Samuel Ortom Samuel Ortom

Just when you think you have seen it all in Nigeria’s deepening leadership rot, something worse pops up. Governor Samuel Ortom of Benue State has taken how leadership underdeveloped Nigeria to a new low. Ortom while reveling with the other dissident PDP governors he hosted in Benue over the weekend said he will never vote for a Fulani man to become President of Nigeria.

This is the most unfortunate ethnic profiling to come from a sitting governor in recent times. In case you missed the vituperation in question, his words: “Anybody supporting Atiku in Benue is an enemy of the state. I will never support a Fulani man to become president.…”

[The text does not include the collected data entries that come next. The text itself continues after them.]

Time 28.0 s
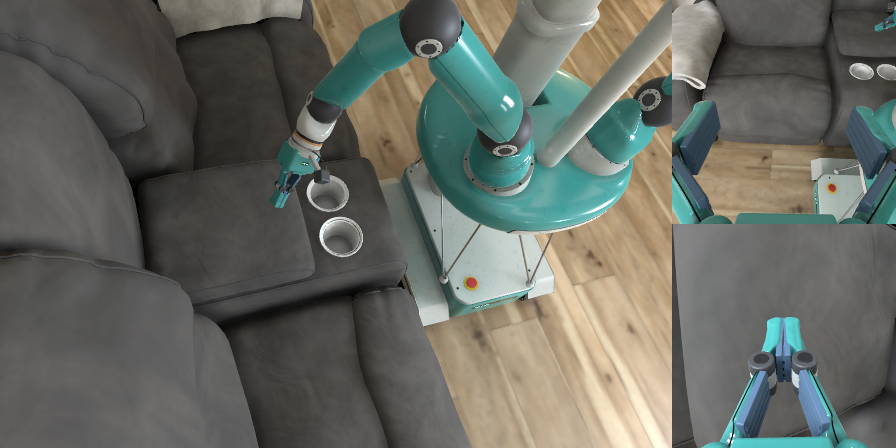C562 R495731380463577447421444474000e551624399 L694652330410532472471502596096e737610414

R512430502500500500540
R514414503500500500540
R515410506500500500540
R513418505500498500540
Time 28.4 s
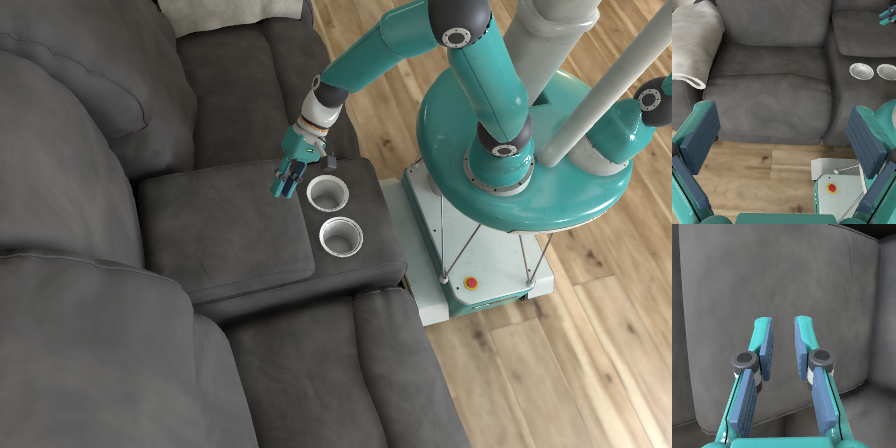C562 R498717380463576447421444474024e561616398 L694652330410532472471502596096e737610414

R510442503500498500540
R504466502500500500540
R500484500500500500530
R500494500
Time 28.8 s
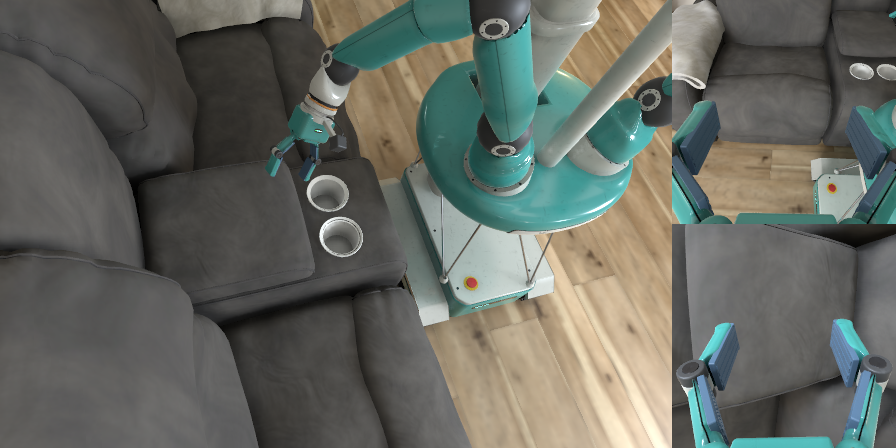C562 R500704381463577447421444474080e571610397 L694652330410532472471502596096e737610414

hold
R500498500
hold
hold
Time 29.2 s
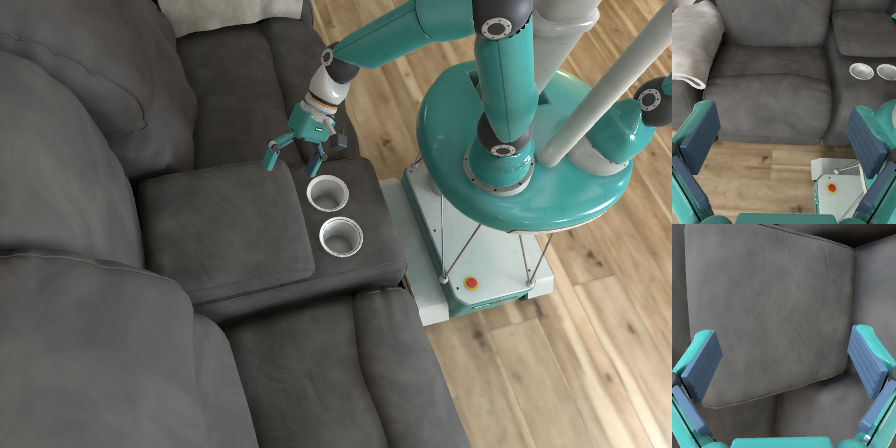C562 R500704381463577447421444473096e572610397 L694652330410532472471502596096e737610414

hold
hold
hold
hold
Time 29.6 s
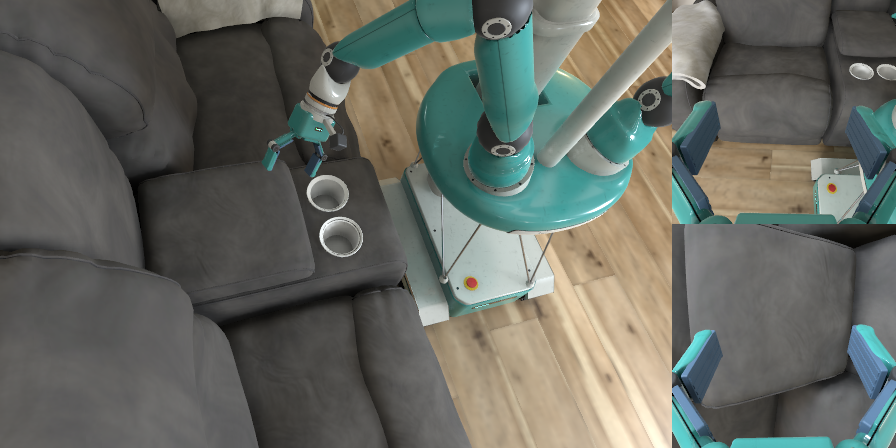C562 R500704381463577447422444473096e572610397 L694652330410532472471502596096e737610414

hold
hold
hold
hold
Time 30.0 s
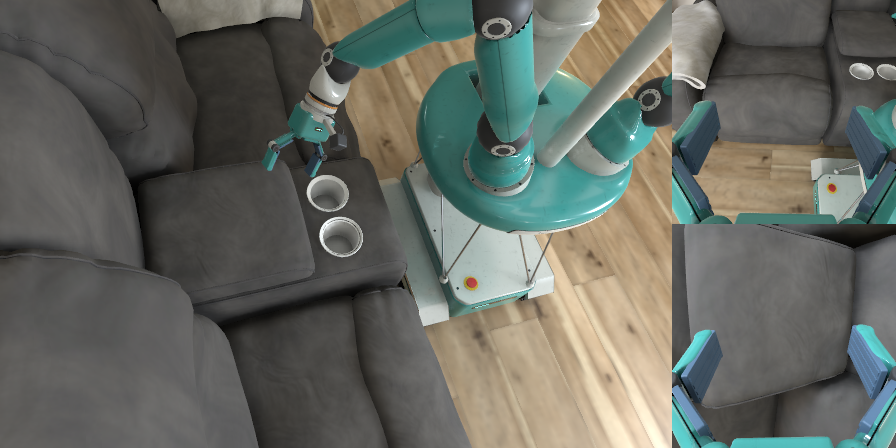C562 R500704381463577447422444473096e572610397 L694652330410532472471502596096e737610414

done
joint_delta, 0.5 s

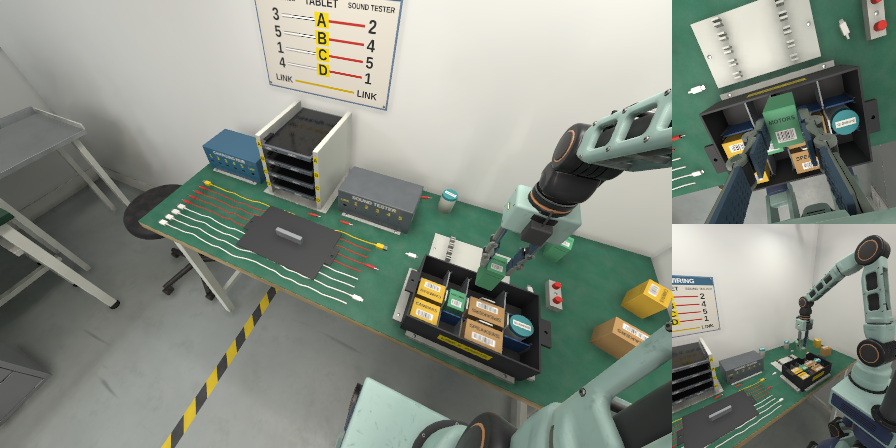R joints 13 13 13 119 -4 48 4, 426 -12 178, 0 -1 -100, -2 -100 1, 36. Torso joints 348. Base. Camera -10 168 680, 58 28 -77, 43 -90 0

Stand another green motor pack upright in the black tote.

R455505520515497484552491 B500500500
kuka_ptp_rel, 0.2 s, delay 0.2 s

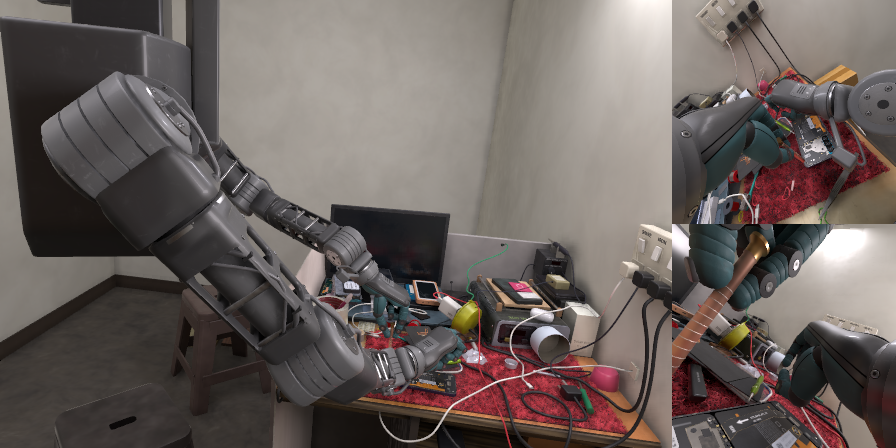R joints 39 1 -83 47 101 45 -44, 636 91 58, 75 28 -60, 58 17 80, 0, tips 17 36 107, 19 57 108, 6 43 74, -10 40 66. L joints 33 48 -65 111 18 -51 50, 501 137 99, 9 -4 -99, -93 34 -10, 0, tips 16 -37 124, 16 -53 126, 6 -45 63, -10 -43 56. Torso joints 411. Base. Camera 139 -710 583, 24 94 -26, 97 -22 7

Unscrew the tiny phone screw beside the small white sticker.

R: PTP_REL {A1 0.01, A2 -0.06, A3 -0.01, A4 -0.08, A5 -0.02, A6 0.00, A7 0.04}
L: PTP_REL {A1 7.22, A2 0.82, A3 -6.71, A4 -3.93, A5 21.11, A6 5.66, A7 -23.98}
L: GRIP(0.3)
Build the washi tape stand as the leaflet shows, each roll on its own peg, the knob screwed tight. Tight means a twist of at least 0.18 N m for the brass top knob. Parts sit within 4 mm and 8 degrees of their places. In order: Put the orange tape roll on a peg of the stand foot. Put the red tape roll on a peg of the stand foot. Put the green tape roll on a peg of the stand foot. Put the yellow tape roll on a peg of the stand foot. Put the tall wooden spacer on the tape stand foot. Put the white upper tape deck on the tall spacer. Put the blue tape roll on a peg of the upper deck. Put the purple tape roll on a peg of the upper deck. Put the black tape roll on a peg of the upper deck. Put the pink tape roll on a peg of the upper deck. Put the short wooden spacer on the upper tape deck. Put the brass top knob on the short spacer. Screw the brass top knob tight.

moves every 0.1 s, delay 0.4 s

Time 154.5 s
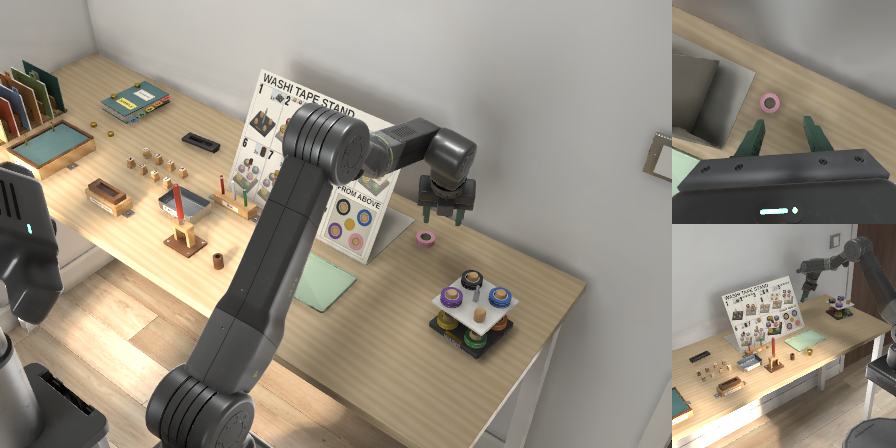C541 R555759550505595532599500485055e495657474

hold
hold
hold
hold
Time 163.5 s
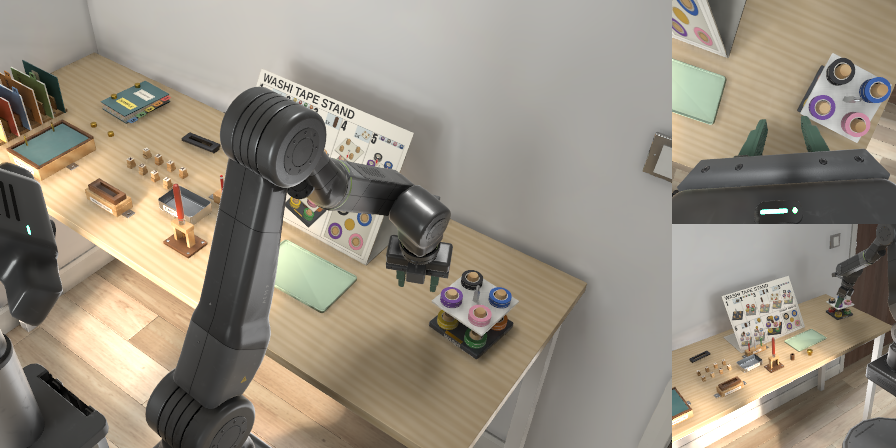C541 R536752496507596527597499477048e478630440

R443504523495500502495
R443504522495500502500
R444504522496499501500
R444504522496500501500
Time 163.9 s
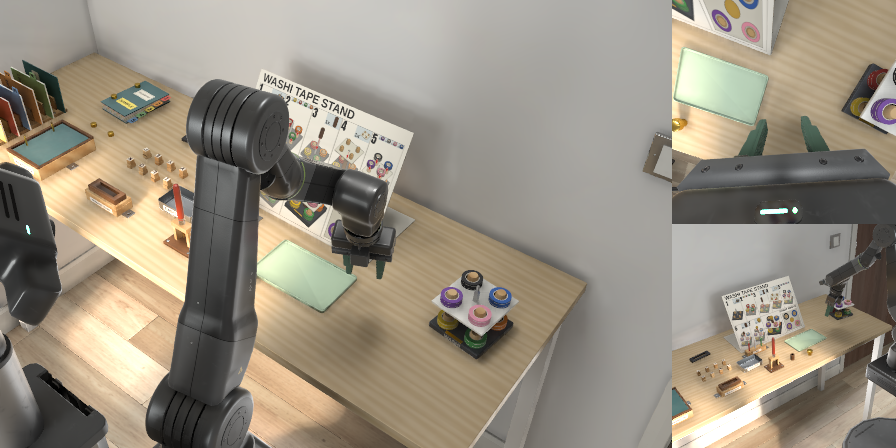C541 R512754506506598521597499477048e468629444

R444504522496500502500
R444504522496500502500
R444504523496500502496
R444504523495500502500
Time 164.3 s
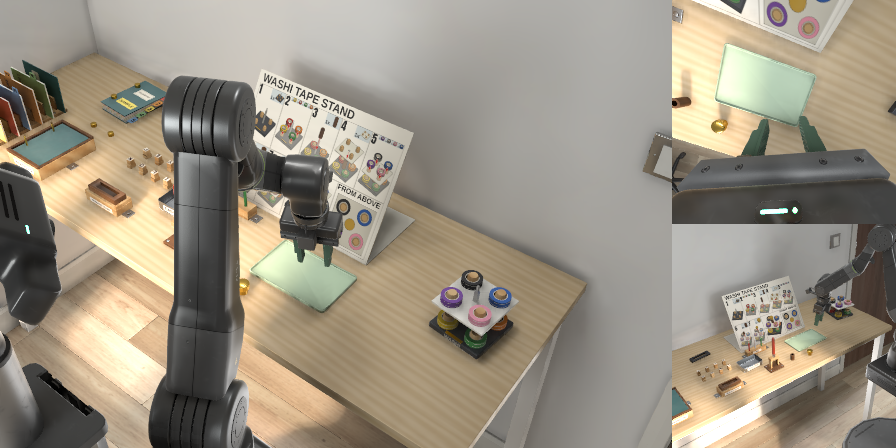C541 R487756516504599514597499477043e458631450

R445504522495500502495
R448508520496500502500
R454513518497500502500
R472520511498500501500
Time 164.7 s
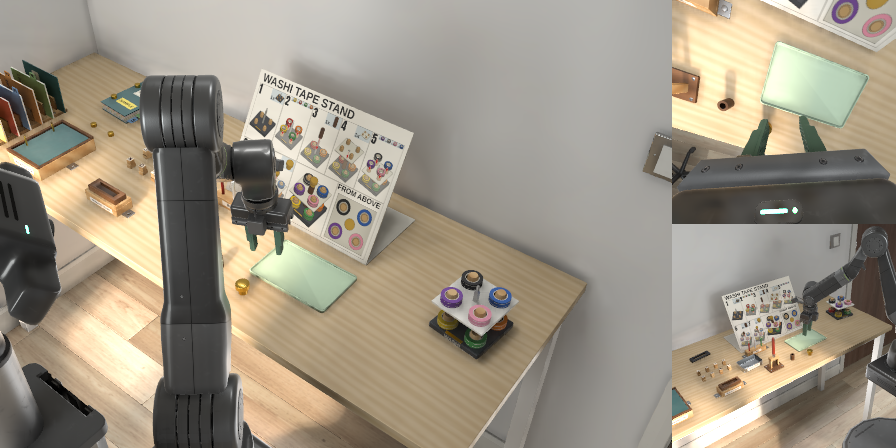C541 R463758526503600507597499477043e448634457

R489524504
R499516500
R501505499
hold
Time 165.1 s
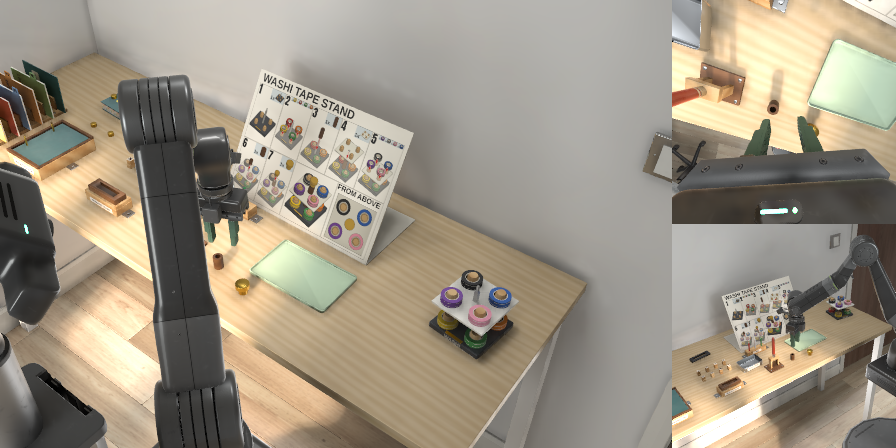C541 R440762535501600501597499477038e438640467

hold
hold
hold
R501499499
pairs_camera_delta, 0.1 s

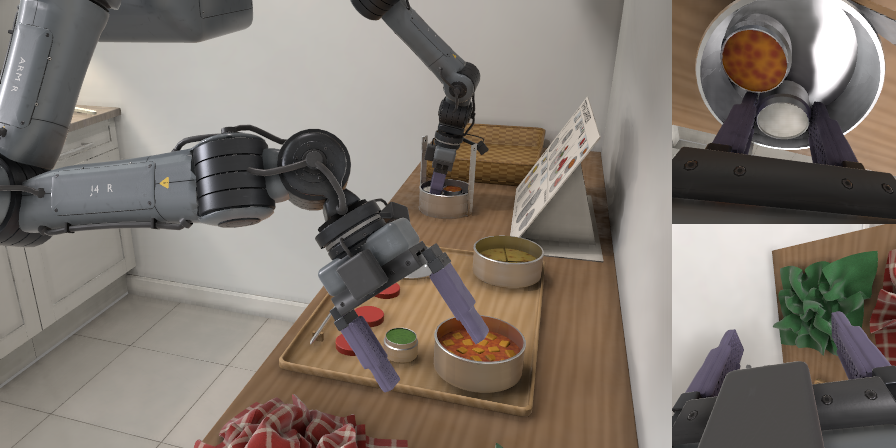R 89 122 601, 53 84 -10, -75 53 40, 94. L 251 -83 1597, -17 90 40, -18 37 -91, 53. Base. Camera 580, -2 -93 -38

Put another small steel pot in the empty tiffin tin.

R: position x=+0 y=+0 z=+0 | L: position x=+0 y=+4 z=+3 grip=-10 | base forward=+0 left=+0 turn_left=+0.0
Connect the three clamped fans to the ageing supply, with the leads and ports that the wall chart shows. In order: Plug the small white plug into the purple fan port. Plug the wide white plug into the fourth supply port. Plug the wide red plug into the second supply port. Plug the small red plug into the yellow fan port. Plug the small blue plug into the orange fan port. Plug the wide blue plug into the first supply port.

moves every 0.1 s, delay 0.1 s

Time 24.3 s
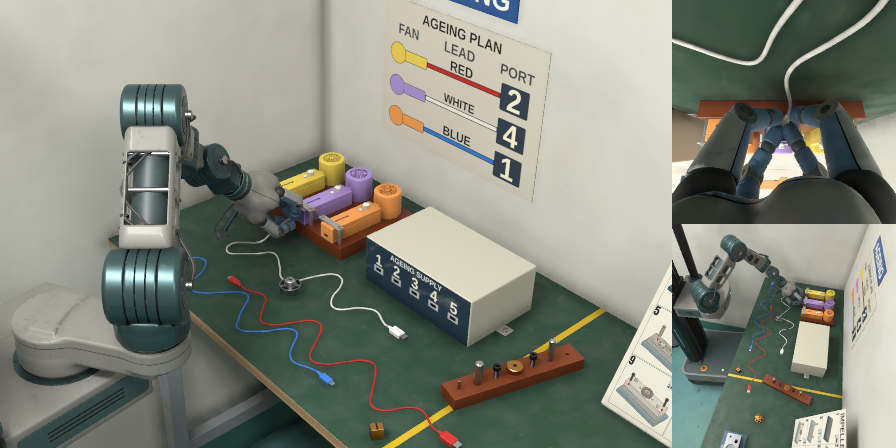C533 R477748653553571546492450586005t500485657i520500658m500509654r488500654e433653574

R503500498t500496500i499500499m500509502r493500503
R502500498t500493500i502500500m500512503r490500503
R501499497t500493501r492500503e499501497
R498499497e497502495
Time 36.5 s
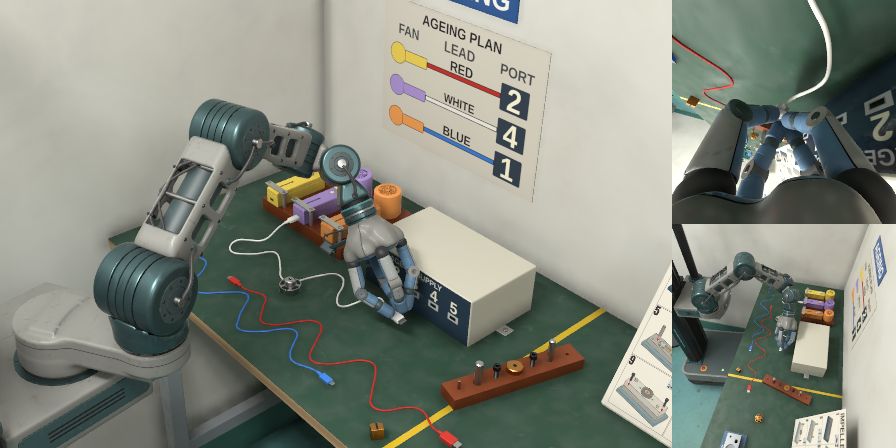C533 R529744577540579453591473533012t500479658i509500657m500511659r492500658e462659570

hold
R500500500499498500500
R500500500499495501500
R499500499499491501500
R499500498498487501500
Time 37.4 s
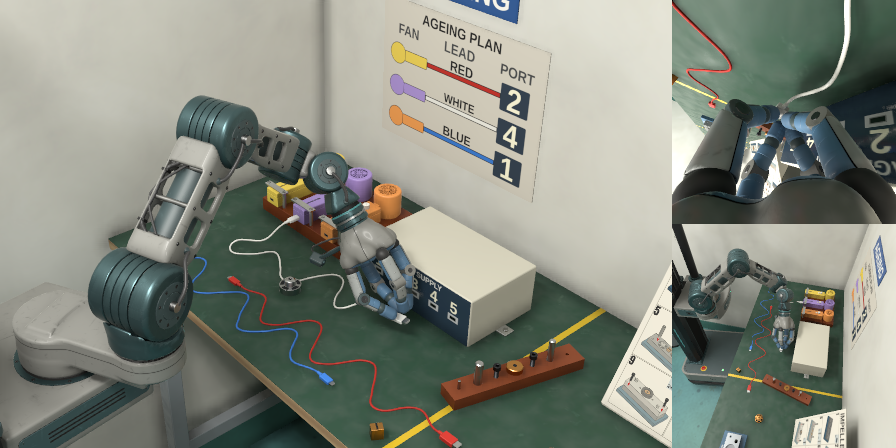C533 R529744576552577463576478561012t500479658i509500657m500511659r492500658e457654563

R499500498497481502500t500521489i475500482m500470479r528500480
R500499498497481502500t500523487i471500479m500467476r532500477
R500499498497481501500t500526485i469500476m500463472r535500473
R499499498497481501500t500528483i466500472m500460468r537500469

Before dealing with the dangers of ethnic profiling by political leaders, a few questions at the heart of the PDP crisis need to be raised. Is Ortom saying that his group is after stopping Atiku from becoming president or forcing Ayu to step down so that South could produce the chairman of the PDP? Hasn’t Ortom outburst revealed the group’s actual intent? Doesn’t it mean that even if Ayu steps down today and the chair moves South, Ortom and his group would still work against Atiku becoming president? Why was Ortom so sure a Fulani would not pick the PDP ticket when he guided the PDP zoning committee to recommend that the PDP presidential ticket be thrown open to the whole country despite the express provision of the party constitution to the contrary? Are the four presidential aspirants who gunned for the PDP ticket from the North, not all Fulani, namely: Atiku Abubakar, Bukola Saraki, Bala Mohammed, and Aminu Tambuwal? Even Hayatu-Deen who stepped down before the PDP primary is also a Fulani. So, what was Ortom thinking then? A marabout had told them the ticket was for Wike?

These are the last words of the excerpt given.